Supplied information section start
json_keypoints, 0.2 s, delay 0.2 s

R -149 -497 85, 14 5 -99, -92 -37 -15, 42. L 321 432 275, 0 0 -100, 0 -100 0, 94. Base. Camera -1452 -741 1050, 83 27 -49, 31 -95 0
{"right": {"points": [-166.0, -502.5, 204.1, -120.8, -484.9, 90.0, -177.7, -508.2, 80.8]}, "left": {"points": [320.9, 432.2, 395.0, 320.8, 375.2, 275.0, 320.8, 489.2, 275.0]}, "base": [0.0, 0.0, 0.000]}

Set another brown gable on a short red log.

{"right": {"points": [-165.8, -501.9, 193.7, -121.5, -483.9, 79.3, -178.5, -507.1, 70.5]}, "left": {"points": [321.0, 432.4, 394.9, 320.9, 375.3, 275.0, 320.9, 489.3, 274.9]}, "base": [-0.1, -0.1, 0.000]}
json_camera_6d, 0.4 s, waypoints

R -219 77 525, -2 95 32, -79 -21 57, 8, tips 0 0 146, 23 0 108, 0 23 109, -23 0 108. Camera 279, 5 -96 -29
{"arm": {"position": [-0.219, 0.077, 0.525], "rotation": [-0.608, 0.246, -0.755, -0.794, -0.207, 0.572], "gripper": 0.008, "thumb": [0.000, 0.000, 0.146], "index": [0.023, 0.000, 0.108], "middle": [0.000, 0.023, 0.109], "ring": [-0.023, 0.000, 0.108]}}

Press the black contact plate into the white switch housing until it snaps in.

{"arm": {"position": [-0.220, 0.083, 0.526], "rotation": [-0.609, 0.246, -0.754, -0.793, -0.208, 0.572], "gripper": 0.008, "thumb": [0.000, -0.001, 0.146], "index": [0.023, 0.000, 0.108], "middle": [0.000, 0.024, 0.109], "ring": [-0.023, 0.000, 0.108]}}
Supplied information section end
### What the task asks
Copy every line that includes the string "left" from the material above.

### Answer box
{"right": {"points": [-166.0, -502.5, 204.1, -120.8, -484.9, 90.0, -177.7, -508.2, 80.8]}, "left": {"points": [320.9, 432.2, 395.0, 320.8, 375.2, 275.0, 320.8, 489.2, 275.0]}, "base": [0.0, 0.0, 0.000]}
{"right": {"points": [-165.8, -501.9, 193.7, -121.5, -483.9, 79.3, -178.5, -507.1, 70.5]}, "left": {"points": [321.0, 432.4, 394.9, 320.9, 375.3, 275.0, 320.9, 489.3, 274.9]}, "base": [-0.1, -0.1, 0.000]}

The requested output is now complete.